The source of EcoRI?
A. Escherichia coli RI
B. Escherichia coli RI13
C. Escherichia coli RY13
D. Escherichia coli RX13

Explanation

Solution

Eco RI is a restriction endonuclease enzyme that is used in genetic engineering.
Restriction enzymes cleave the DNA at a specific nucleotide sequence that is called recognition site.

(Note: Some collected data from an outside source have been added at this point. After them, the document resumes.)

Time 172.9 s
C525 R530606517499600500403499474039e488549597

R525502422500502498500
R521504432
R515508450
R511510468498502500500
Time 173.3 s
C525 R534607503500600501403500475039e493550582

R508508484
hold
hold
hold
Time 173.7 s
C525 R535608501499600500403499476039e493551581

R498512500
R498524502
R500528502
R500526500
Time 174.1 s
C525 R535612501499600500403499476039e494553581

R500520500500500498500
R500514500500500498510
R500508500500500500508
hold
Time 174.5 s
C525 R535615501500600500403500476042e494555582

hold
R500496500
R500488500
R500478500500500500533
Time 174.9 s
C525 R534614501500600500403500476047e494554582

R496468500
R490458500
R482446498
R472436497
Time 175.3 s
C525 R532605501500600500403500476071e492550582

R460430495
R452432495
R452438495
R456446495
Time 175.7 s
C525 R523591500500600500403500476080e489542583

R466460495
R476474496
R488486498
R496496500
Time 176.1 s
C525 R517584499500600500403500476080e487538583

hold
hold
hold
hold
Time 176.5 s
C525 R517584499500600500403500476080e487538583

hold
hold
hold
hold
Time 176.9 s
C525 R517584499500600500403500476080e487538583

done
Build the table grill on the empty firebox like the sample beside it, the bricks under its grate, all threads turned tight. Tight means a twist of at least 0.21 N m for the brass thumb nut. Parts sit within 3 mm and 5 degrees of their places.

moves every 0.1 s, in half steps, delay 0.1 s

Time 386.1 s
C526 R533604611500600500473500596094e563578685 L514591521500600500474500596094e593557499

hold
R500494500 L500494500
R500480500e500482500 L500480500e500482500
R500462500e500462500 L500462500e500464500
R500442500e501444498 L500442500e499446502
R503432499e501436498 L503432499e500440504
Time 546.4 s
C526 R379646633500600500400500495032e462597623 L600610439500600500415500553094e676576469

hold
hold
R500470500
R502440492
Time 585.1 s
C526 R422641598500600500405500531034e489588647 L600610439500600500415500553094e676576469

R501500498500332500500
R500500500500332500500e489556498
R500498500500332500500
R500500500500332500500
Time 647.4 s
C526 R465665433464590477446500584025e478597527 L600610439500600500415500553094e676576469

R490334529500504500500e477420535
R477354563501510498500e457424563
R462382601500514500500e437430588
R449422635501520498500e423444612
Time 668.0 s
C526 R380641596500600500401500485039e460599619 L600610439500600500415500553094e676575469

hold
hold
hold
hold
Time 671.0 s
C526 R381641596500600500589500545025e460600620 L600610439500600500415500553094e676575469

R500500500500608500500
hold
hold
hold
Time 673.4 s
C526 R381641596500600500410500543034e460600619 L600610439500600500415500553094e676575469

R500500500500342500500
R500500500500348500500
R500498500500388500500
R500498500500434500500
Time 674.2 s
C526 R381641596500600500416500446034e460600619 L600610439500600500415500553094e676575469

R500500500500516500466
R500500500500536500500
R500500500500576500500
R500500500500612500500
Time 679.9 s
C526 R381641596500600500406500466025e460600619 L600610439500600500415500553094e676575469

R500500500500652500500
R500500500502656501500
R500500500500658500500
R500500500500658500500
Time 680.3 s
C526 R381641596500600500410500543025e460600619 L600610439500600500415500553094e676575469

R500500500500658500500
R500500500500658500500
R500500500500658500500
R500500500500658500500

Complete answer: The source of Eco RI is Escherichia coli RY13. Eco RI is a restriction enzyme that cuts the DNA at a specific site. We can use these to isolate our desired gene from a number of genes. A restriction enzyme cuts the DNA only at one recognition site. On these sites, the palindrome sequence is found. Palindrome sequence is a sequence that has the same base sequence at both strands. The restriction enzyme EcoRI cuts the DNA at ‘GAATTC’. A specific nucleotide sequence of DNA is recognized only by one restriction endonuclease, not by others. These restriction endonuclease enzymes are found in bacteria. These enzymes inhibit the growth of bacteriophage in bacteria by cutting its genetic material. So, these enzymes are isolated from bacteria. HindIII enzyme was the first enzyme to be discovered from this category. Now, more than 900 enzymes are discovered and isolated from various strains of bacteria. The nomination of restriction enzymes is done according to the name of bacteria from which it has been isolated. Eco RI is isolated from Escherichia coli RY13. Here ‘E’ shows the genus name Escherichia , ‘co’ shows the name of species coli and ‘R’ shows the strain of bacteria. The number ‘I’ shows that this was the first isolated enzyme from this strain. DNA sticky ends are made by using these enzymes and are used in recombinant DNA technology. The same restriction enzyme is used for both the plasmid and the DNA fragment that has to be cleaved.
Hence, the correct answer is option C.

Note: Most important characteristics of a restriction enzyme is that it does not matter from what source they are isolated. They are equally active in the DNA of all organisms. We can isolate these enzymes from bacteria and use them for the fungal incorporation.